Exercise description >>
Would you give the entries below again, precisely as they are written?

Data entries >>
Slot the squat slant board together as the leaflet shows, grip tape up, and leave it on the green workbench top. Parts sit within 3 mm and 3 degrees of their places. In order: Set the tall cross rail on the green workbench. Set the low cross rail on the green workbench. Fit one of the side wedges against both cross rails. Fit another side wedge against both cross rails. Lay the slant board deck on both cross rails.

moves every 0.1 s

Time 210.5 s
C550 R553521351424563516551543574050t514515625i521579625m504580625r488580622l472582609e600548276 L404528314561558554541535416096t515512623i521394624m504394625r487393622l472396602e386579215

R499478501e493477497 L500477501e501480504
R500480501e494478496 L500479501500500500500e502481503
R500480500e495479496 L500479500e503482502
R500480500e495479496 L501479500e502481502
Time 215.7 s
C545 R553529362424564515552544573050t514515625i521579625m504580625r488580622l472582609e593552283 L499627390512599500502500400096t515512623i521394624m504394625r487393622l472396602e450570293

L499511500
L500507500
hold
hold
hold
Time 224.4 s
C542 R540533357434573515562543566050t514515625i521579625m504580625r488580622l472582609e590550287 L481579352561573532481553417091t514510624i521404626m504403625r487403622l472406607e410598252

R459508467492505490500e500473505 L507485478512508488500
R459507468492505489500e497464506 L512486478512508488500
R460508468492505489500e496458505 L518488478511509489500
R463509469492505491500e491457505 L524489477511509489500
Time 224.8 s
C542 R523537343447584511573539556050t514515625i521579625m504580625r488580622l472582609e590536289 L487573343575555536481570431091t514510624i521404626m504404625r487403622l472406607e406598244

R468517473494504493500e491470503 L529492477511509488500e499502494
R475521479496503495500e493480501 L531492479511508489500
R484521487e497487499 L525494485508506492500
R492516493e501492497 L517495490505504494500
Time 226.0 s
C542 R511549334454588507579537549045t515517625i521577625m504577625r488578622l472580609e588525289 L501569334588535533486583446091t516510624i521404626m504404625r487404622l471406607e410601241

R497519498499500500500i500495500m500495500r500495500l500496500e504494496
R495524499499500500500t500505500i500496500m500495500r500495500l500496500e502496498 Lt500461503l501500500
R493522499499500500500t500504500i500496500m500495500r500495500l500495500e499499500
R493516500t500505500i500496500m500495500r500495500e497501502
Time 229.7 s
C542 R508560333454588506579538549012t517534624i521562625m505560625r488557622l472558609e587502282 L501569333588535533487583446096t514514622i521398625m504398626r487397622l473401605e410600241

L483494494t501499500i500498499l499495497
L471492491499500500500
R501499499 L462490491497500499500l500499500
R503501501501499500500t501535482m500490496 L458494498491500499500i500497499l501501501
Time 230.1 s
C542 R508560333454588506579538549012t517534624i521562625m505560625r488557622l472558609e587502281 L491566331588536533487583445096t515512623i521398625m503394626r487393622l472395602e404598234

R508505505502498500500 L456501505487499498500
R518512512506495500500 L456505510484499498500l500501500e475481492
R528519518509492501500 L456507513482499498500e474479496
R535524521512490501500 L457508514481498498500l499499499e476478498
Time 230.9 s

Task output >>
Slot the squat slant board together as the leaflet shows, grip tape up, and leave it on the green workbench top. Parts sit within 3 mm and 3 degrees of their places. In order: Set the tall cross rail on the green workbench. Set the low cross rail on the green workbench. Fit one of the side wedges against both cross rails. Fit another side wedge against both cross rails. Lay the slant board deck on both cross rails.

moves every 0.1 s

Time 210.5 s
C550 R553521351424563516551543574050t514515625i521579625m504580625r488580622l472582609e600548276 L404528314561558554541535416096t515512623i521394624m504394625r487393622l472396602e386579215

R499478501e493477497 L500477501e501480504
R500480501e494478496 L500479501500500500500e502481503
R500480500e495479496 L500479500e503482502
R500480500e495479496 L501479500e502481502
Time 215.7 s
C545 R553529362424564515552544573050t514515625i521579625m504580625r488580622l472582609e593552283 L499627390512599500502500400096t515512623i521394624m504394625r487393622l472396602e450570293

L499511500
L500507500
hold
hold
hold
Time 224.4 s
C542 R540533357434573515562543566050t514515625i521579625m504580625r488580622l472582609e590550287 L481579352561573532481553417091t514510624i521404626m504403625r487403622l472406607e410598252

R459508467492505490500e500473505 L507485478512508488500
R459507468492505489500e497464506 L512486478512508488500
R460508468492505489500e496458505 L518488478511509489500
R463509469492505491500e491457505 L524489477511509489500
Time 224.8 s
C542 R523537343447584511573539556050t514515625i521579625m504580625r488580622l472582609e590536289 L487573343575555536481570431091t514510624i521404626m504404625r487403622l472406607e406598244

R468517473494504493500e491470503 L529492477511509488500e499502494
R475521479496503495500e493480501 L531492479511508489500
R484521487e497487499 L525494485508506492500
R492516493e501492497 L517495490505504494500
Time 226.0 s
C542 R511549334454588507579537549045t515517625i521577625m504577625r488578622l472580609e588525289 L501569334588535533486583446091t516510624i521404626m504404625r487404622l471406607e410601241

R497519498499500500500i500495500m500495500r500495500l500496500e504494496
R495524499499500500500t500505500i500496500m500495500r500495500l500496500e502496498 Lt500461503l501500500
R493522499499500500500t500504500i500496500m500495500r500495500l500495500e499499500
R493516500t500505500i500496500m500495500r500495500e497501502
Time 229.7 s
C542 R508560333454588506579538549012t517534624i521562625m505560625r488557622l472558609e587502282 L501569333588535533487583446096t514514622i521398625m504398626r487397622l473401605e410600241

L483494494t501499500i500498499l499495497
L471492491499500500500
R501499499 L462490491497500499500l500499500
R503501501501499500500t501535482m500490496 L458494498491500499500i500497499l501501501
Time 230.1 s
C542 R508560333454588506579538549012t517534624i521562625m505560625r488557622l472558609e587502281 L491566331588536533487583445096t515512623i521398625m503394626r487393622l472395602e404598234

R508505505502498500500 L456501505487499498500
R518512512506495500500 L456505510484499498500l500501500e475481492
R528519518509492501500 L456507513482499498500e474479496
R535524521512490501500 L457508514481498498500l499499499e476478498
Time 230.9 s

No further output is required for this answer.